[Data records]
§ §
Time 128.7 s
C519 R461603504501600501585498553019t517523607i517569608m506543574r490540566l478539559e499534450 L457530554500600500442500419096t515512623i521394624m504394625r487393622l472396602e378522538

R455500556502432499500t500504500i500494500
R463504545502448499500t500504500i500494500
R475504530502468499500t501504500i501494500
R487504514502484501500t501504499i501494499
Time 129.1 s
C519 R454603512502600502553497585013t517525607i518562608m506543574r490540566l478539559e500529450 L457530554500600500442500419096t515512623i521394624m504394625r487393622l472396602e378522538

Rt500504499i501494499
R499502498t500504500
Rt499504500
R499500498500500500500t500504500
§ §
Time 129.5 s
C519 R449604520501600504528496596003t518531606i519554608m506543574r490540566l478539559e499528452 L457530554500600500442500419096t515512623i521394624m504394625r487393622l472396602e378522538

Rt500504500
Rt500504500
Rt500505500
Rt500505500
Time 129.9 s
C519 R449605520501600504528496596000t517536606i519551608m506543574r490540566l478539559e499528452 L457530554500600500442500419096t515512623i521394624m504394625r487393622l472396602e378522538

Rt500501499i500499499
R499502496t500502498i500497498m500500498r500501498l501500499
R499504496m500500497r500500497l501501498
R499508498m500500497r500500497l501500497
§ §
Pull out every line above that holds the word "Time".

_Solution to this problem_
Time 128.7 s
Time 129.1 s
Time 129.5 s
Time 129.9 s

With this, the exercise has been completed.